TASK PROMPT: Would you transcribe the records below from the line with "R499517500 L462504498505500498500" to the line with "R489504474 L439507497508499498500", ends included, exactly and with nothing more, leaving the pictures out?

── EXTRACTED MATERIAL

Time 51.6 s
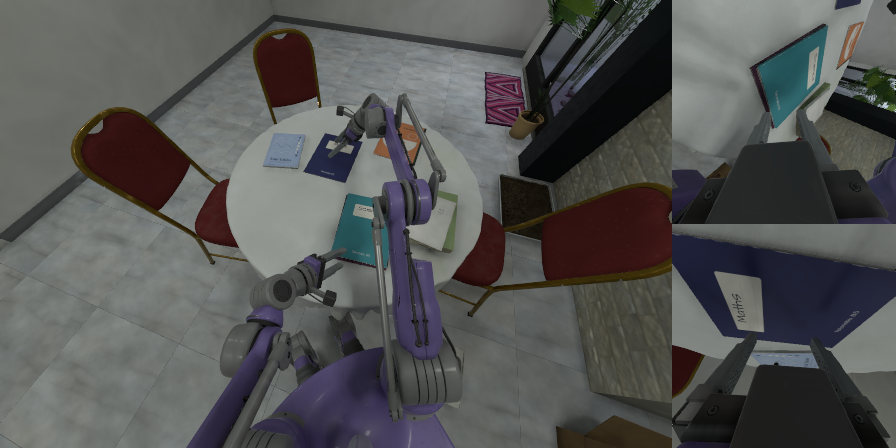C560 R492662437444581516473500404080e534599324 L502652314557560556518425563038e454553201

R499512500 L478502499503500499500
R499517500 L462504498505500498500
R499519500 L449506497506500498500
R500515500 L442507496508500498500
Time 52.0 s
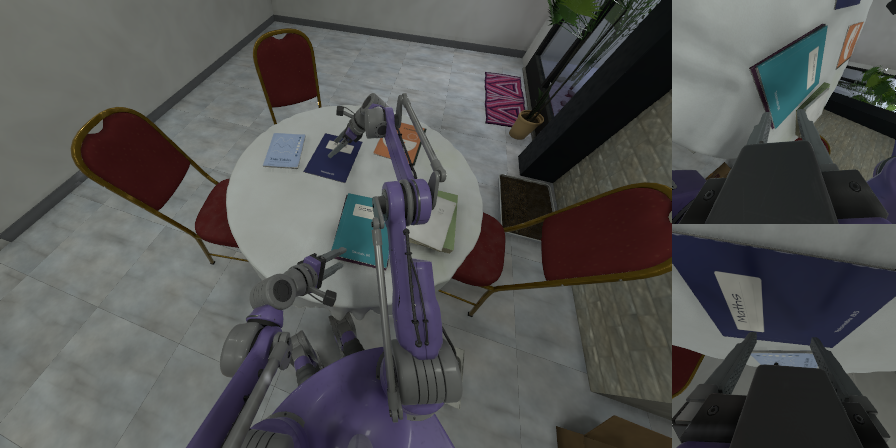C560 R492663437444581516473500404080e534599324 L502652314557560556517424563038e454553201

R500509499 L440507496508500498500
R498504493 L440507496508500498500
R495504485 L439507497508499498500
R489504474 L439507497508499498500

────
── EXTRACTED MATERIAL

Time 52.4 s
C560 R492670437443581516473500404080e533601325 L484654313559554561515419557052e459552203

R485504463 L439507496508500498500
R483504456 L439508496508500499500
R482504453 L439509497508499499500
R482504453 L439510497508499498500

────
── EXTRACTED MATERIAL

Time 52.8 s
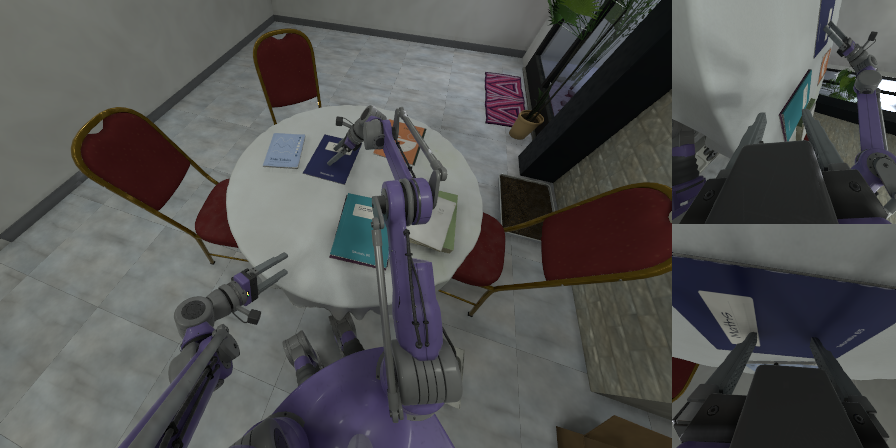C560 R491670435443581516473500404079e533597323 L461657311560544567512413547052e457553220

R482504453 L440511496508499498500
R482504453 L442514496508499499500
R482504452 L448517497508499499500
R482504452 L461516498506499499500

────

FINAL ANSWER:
R499517500 L462504498505500498500
R499519500 L449506497506500498500
R500515500 L442507496508500498500
Time 52.0 s
C560 R492663437444581516473500404080e534599324 L502652314557560556517424563038e454553201

R500509499 L440507496508500498500
R498504493 L440507496508500498500
R495504485 L439507497508499498500
R489504474 L439507497508499498500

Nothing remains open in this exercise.